The language in this passage is tremendously loaded with symbols, ambivalence and emotional distress. The first line denotes that what Mathieu is searching for is almost ungraspable. Seeing is related to the linear way of thinking that Mathieu represents; so the part that says “in a region where eyes can no longer see” (265) means that he will only understand the spirit of the ‘pasts’ (or “place”) and will be unable to grasp the past in a linear form that he wishes. “[L]ike an arrow of flame” denotes the militaristic and violent past of the slave trade (allegorized by the brawl between Beluse and Longoue in the first part of the story). Ambiguity is seen in “words spinning faster and faster.” Here, words spin and morph into different meanings, similar to Derrida’s deconstruction. A country that quakes, sounds to me like a country that is on the brink of losing everything that could give them their true identity.

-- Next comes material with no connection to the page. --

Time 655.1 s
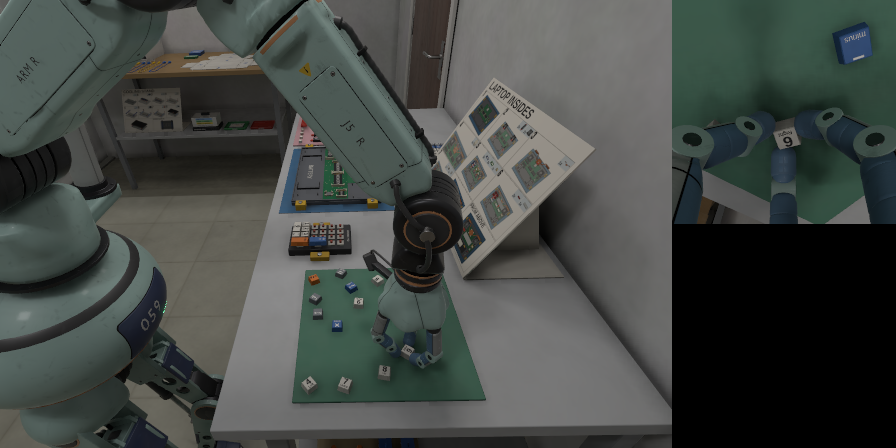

Mathieu is in the hospital with a headache. Mentally, he is fighting with what Longoue has told him; his linear, school-trained brain is having trouble believing that the present is not what it seems and that the past was fragmented in a series of multiple pasts lined up side by side. Beluses fear of the dark means his fear of the past and what might come of him when he understands the anger, the darkness and the rhizome-like nature of the past that Longoue has narrated for him. Although, he is said here to have disbelieved everything that the quimboseur had told him, he is starting to see reality in a different light and is searching for those hints of oppression and colonization.
In a greater context this quotation deals with history and the remembering of history through understanding that their is no “real” history, but multiple histories and pasts, organized in a rhizome like fashion. “There was another past” is a clear example this. Only by understanding and “living” these multiple pasts can someone understand the present.
Mathieu’s struggle is on an epic scale, as he relives the past(s), he is seeing the pain and suffering that has created his present. A present he is now starting to reconfigure as the veil of forgetting has been lifted by the quimboiseur. It s a step forward in the need to remember the past that so many have forgotten.